Most dugouts are made from wood. Some are plastic. A few are resin. They all have the same problem: they're not built to last, and they're not built to be precise.
Wood swells. It absorbs moisture and odor. It cracks along the grain. The lid never quite fits the same way twice. And no matter how nice it looks on day one, a wooden dugout in your pocket for six months is a different object than the one you bought.
Plastic is cheap but it feels cheap. Resin looks nice in photos but it's brittle under real use. Neither one can be machined to tight tolerances, which means the fit is always loose — and loose means rattle, leak, and smell.
Aluminum solves all of it.
6061-T6 is the same alloy used in aircraft frames, bicycle components, and camera housings. It's strong, lightweight, and corrosion-resistant. It doesn't absorb odor. It doesn't swell or shrink. And because it's a metal, it can be machined to tolerances that wood and plastic simply can't achieve.
That precision is what makes The Lil' Duggie work. The lid seats against the body with virtually no gap. The pipe fits its channel exactly. Nothing moves unless you want it to. That's not something you can get from a material that changes shape with the weather.
After machining, every Lil' Duggie is fine bead blasted to create a uniform matte surface, then Type II anodized. Anodizing isn't paint — it's an electrochemical process that converts the surface of the aluminum into a layer of aluminum oxide. That layer is harder than the base metal, resistant to scratching and wear, and it locks in the color permanently. It won't chip, peel, or fade.
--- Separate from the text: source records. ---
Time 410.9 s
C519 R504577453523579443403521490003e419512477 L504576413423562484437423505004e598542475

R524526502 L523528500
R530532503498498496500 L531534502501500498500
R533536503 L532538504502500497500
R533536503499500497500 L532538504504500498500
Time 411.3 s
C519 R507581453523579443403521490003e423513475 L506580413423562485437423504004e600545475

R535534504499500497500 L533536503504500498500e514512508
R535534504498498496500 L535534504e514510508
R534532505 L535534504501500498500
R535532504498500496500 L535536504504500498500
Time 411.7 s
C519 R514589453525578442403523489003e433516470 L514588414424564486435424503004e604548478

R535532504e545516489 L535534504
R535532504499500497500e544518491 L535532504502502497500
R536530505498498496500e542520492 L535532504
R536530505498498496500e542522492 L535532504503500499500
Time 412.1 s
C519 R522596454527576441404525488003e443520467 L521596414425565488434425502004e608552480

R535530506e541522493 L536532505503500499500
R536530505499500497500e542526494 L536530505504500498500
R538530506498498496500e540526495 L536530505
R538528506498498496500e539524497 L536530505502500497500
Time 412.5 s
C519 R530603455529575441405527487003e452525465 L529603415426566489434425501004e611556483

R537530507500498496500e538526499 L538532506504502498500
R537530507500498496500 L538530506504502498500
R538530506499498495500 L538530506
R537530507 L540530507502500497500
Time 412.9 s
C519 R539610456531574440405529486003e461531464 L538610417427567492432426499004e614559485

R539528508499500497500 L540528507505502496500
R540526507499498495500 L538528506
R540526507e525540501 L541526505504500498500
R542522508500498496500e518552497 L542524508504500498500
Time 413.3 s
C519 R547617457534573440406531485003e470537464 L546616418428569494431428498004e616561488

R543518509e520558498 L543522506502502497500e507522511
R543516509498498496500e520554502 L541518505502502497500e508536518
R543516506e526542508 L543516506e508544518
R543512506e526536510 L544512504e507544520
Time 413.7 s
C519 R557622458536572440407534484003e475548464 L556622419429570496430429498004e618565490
The result is a product that gets better with age. Aluminum develops character over time — small marks and wear patterns that make it yours. Like a quality leather wallet or a well-used pocketknife, it doesn't degrade. It just becomes more personal.
That's why we chose aluminum. Not because it's trendy or expensive. Because it's the right material for an object you're going to carry every day, for years.